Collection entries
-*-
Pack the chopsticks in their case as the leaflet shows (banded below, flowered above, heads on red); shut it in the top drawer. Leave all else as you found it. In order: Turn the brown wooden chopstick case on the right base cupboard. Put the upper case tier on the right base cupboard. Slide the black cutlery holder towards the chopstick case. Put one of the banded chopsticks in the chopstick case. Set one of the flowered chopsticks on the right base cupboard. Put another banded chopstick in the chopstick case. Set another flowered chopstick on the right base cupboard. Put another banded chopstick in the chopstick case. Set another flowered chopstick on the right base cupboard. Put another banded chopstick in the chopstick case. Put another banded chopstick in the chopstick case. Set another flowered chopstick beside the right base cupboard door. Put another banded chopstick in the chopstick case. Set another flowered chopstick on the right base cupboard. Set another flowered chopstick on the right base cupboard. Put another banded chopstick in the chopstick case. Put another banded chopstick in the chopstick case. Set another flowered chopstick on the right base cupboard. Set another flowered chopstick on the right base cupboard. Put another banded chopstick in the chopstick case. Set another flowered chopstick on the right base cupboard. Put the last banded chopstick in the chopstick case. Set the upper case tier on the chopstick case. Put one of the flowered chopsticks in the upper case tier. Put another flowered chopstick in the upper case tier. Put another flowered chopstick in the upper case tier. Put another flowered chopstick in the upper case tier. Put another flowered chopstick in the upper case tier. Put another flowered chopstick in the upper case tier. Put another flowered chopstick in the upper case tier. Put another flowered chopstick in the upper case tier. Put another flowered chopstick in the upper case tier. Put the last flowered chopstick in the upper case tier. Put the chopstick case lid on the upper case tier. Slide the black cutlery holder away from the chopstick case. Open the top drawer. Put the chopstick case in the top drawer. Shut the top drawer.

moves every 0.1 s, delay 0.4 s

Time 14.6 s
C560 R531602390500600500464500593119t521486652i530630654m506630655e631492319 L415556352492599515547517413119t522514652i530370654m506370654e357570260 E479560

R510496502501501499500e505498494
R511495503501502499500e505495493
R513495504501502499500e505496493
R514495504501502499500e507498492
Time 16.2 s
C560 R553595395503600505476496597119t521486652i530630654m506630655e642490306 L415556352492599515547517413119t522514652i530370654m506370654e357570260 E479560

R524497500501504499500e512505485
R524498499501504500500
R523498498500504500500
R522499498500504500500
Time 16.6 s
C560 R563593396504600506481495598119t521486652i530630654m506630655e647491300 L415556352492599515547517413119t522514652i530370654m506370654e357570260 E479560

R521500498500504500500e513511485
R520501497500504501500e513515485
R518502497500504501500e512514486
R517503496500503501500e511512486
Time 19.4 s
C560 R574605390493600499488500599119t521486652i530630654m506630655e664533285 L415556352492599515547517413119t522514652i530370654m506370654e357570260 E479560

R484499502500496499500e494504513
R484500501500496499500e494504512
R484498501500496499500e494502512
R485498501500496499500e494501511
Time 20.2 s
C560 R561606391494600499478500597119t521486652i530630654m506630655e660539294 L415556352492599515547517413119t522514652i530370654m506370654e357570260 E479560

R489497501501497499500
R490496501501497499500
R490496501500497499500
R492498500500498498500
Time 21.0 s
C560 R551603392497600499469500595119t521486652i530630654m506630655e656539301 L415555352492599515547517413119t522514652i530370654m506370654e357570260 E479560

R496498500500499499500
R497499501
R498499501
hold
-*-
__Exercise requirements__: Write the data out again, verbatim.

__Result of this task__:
Pack the chopsticks in their case as the leaflet shows (banded below, flowered above, heads on red); shut it in the top drawer. Leave all else as you found it. In order: Turn the brown wooden chopstick case on the right base cupboard. Put the upper case tier on the right base cupboard. Slide the black cutlery holder towards the chopstick case. Put one of the banded chopsticks in the chopstick case. Set one of the flowered chopsticks on the right base cupboard. Put another banded chopstick in the chopstick case. Set another flowered chopstick on the right base cupboard. Put another banded chopstick in the chopstick case. Set another flowered chopstick on the right base cupboard. Put another banded chopstick in the chopstick case. Put another banded chopstick in the chopstick case. Set another flowered chopstick beside the right base cupboard door. Put another banded chopstick in the chopstick case. Set another flowered chopstick on the right base cupboard. Set another flowered chopstick on the right base cupboard. Put another banded chopstick in the chopstick case. Put another banded chopstick in the chopstick case. Set another flowered chopstick on the right base cupboard. Set another flowered chopstick on the right base cupboard. Put another banded chopstick in the chopstick case. Set another flowered chopstick on the right base cupboard. Put the last banded chopstick in the chopstick case. Set the upper case tier on the chopstick case. Put one of the flowered chopsticks in the upper case tier. Put another flowered chopstick in the upper case tier. Put another flowered chopstick in the upper case tier. Put another flowered chopstick in the upper case tier. Put another flowered chopstick in the upper case tier. Put another flowered chopstick in the upper case tier. Put another flowered chopstick in the upper case tier. Put another flowered chopstick in the upper case tier. Put another flowered chopstick in the upper case tier. Put the last flowered chopstick in the upper case tier. Put the chopstick case lid on the upper case tier. Slide the black cutlery holder away from the chopstick case. Open the top drawer. Put the chopstick case in the top drawer. Shut the top drawer.

moves every 0.1 s, delay 0.4 s

Time 14.6 s
C560 R531602390500600500464500593119t521486652i530630654m506630655e631492319 L415556352492599515547517413119t522514652i530370654m506370654e357570260 E479560

R510496502501501499500e505498494
R511495503501502499500e505495493
R513495504501502499500e505496493
R514495504501502499500e507498492
Time 16.2 s
C560 R553595395503600505476496597119t521486652i530630654m506630655e642490306 L415556352492599515547517413119t522514652i530370654m506370654e357570260 E479560

R524497500501504499500e512505485
R524498499501504500500
R523498498500504500500
R522499498500504500500
Time 16.6 s
C560 R563593396504600506481495598119t521486652i530630654m506630655e647491300 L415556352492599515547517413119t522514652i530370654m506370654e357570260 E479560

R521500498500504500500e513511485
R520501497500504501500e513515485
R518502497500504501500e512514486
R517503496500503501500e511512486
Time 19.4 s
C560 R574605390493600499488500599119t521486652i530630654m506630655e664533285 L415556352492599515547517413119t522514652i530370654m506370654e357570260 E479560

R484499502500496499500e494504513
R484500501500496499500e494504512
R484498501500496499500e494502512
R485498501500496499500e494501511
Time 20.2 s
C560 R561606391494600499478500597119t521486652i530630654m506630655e660539294 L415556352492599515547517413119t522514652i530370654m506370654e357570260 E479560

R489497501501497499500
R490496501501497499500
R490496501500497499500
R492498500500498498500
Time 21.0 s
C560 R551603392497600499469500595119t521486652i530630654m506630655e656539301 L415555352492599515547517413119t522514652i530370654m506370654e357570260 E479560

R496498500500499499500
R497499501
R498499501
hold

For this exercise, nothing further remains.